Election Day EEEEE!

Nov 04, 2008 10:36

Oh, New Hampshire, never change.

Oh my GOD. Only about six hours till the polls start closing, and I have a job interview to do and I don't know how I can endure it! *bites nails*

If you live in California, PLEASE remember to help defeat Proposition 8. Wherever you are, and no matter how excited you are about the presidential contest, please remember that the race keeps going all the way down the ballot!

Edit I ♥ John Barrowman. Yes, I have been wearing that tshirt out and about town all day today.

Edit 2: Electric Boogaloo! Rachel Maddow's biography on Twitter reads, "i see political people..."

*crush intensifies*

Edit 3: Yes, I am doing it this way so my flist doesn't strangle me for making a bajillion updates. I Didn't Vote for Obama Today. This made me cry.

Here's the thing: this feels like a hugely important election. And I haven't said that out in public, because I am only 22. I am practically a baby; what the hell do I know? Maybe when you are 22, every election feels like the most important election in decades. But I am reading so many comments and so many journal entries from people far older than I, who say this one feels different.

Maybe the reason we love Obama so much, the reason this movement leaves people crying with joy as they exit polling places and videotaping their children filling in the bubble for Obama, is because he makes it feel that important. Four years ago, I thought the election was a big deal because I hated Bush. This year? I haven't thought about Bush once in the context of the election. I don't hate McCain- if anything, I feel a little sorry for him, just like I feel a little sorry for Hillary. Wrong election, wrong year. It isn't about them.

I am a student of history, and I have always wondered, "How does it feel to be part of something that will end up in the history books? Do you realize it, while it's happening? Can you feel something like that in the air?"

Many many years from now, this election will go down in the history books.
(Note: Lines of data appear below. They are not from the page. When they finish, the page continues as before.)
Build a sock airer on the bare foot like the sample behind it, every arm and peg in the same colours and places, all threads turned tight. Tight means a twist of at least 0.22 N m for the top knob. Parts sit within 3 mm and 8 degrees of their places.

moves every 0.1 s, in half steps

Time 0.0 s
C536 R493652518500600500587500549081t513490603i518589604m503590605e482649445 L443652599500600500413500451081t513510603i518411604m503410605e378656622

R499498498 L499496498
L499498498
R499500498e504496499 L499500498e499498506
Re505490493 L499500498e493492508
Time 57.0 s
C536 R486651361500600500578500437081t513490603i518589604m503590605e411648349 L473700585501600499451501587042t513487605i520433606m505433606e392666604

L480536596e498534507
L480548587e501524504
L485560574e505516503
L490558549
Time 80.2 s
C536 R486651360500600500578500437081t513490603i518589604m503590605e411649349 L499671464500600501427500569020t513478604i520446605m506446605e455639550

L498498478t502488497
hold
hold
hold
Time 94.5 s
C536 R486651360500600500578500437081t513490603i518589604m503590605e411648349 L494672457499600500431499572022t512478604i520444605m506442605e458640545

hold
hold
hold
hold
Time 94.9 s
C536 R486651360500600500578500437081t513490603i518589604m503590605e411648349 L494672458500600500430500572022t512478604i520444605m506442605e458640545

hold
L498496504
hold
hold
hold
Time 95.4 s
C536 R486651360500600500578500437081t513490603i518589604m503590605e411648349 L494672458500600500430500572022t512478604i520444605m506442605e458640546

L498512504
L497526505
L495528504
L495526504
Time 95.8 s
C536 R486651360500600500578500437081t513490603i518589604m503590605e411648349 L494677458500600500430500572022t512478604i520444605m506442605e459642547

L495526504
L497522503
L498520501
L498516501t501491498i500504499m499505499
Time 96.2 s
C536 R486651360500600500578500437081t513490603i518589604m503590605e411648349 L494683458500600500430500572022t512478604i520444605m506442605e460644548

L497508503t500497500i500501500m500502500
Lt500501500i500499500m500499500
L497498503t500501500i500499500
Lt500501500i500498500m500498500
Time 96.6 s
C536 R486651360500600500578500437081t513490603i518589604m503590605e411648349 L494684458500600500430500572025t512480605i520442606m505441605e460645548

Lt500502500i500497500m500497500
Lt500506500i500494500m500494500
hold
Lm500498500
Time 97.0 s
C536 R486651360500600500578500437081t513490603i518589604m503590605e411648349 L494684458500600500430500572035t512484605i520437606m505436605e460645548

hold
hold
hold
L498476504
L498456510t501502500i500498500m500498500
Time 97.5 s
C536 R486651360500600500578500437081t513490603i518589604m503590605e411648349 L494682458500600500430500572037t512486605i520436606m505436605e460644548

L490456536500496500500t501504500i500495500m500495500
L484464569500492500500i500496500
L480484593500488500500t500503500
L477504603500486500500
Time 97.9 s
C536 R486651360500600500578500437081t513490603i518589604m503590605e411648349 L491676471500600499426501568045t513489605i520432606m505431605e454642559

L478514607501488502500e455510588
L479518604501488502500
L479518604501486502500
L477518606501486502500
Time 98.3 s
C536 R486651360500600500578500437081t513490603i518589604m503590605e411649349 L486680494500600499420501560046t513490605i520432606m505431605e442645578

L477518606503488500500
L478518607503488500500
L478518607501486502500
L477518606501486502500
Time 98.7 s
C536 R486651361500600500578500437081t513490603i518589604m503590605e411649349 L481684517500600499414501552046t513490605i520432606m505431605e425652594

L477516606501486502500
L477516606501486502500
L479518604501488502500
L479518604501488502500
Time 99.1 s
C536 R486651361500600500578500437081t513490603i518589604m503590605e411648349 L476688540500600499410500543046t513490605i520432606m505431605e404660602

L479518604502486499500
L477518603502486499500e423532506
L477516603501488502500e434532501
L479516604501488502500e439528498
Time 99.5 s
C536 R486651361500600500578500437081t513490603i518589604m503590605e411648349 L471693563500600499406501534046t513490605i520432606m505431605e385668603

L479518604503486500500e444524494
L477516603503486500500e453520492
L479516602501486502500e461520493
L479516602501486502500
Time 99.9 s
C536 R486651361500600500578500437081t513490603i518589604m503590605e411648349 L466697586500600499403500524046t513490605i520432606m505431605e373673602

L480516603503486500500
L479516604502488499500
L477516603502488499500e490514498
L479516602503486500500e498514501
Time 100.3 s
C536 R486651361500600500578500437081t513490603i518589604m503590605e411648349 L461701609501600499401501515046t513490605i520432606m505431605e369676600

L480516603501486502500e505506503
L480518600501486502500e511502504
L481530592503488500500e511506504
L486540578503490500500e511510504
Hopefully, as the restoration of the standing of America in the world and the start of a long downward trend of partisan division, negative campaigning, and religious culture wars in America. Probably, as the election of the first black president of this nation. Certainly, at least, as the first serious black challenger to the presidency and a truly different kind of campaign in terms of funding, volunteering, and excitement.

And one day they will ask, "Did you know, while it was happening? Could you feel it in the air, this thing you were a part of?"

We will remember that there is something happening in America, that we are not as divided as our politics suggest, that we are one people, we are one nation.

And, together, we will begin the next great chapter in the American story, with three words that will ring from coast to coast, from sea to shining sea: Yes, we can.